According to Sensormatic Solutions and Adobe Analytics, Black Friday in-person shopping fell 52.1% this year, while online spending surged 21.6%- hitting a new record. Even with a decrease in foot-traffic, the National Retail Federation predicts holiday sales will increase 3.6% to $755 billion, including a 20% growth from online shopping. Let’s look at the winners and losers!
Why does this Matter?
This Black Friday was a continuation of an emerging trend since Covid-19 restrictions hit in March. Cautious consumers are shopping online, or gravitating toward big-box retailers that offer everything from groceries to clothing in one stop.
The Winners: Amazon, Etsy, Walmart, Target.

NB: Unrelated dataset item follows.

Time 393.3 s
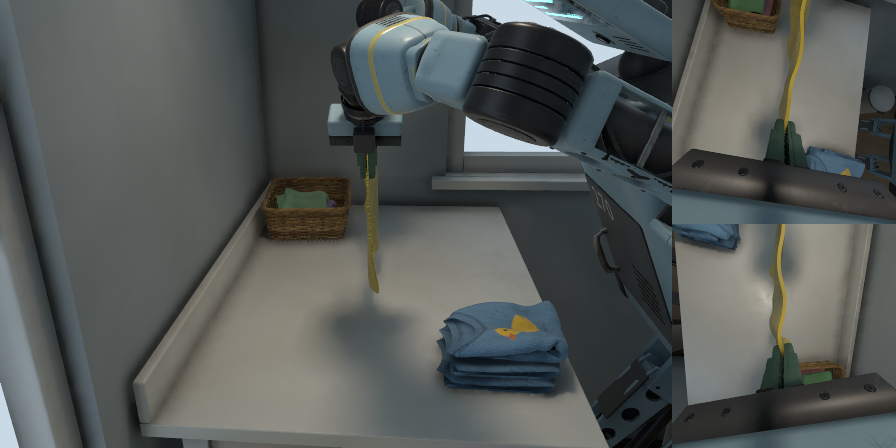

The Losers: Department and apparel stores such as Macy’s, Kohl’s, T.J. Maxx, J.C. Penney.
The Takeaway:
It seems that consumers have changed their purchasing behavior. This holiday season, Americans are predicted to spend $755 billion, and only $202 billion will come from online sources. It appears that e-commerce still has massive room to grow for years to come.

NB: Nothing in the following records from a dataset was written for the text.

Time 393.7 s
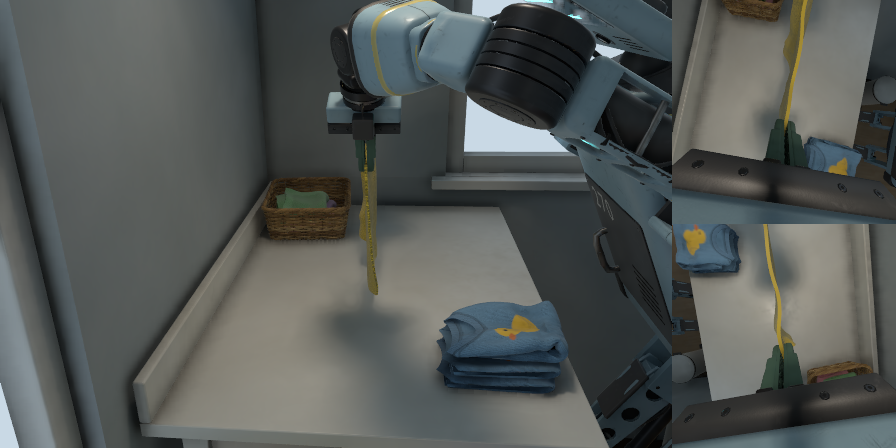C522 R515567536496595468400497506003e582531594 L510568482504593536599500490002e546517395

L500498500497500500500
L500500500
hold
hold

– Written by Raymond Kanyo
– Published in MarketBites Daily Newsletter
Top Investment Story #2: High-Risk ETFs See Largest Demand Since 2008
What is Happening?
Investors are aggressively chasing higher returns, as levered exchange-traded-funds (ETFs) see the largest inflow of investment since 2008. Inflows are on pace to break the ’08 record of $16.7B.
Why does this Matter?
Any sort of investment behavior that imitates 2008 raises eyebrows for investors. Levered ETF demand does not mean there is an impending financial crisis. However, we should look into these investment vehicles to understand why they’re in such high demand.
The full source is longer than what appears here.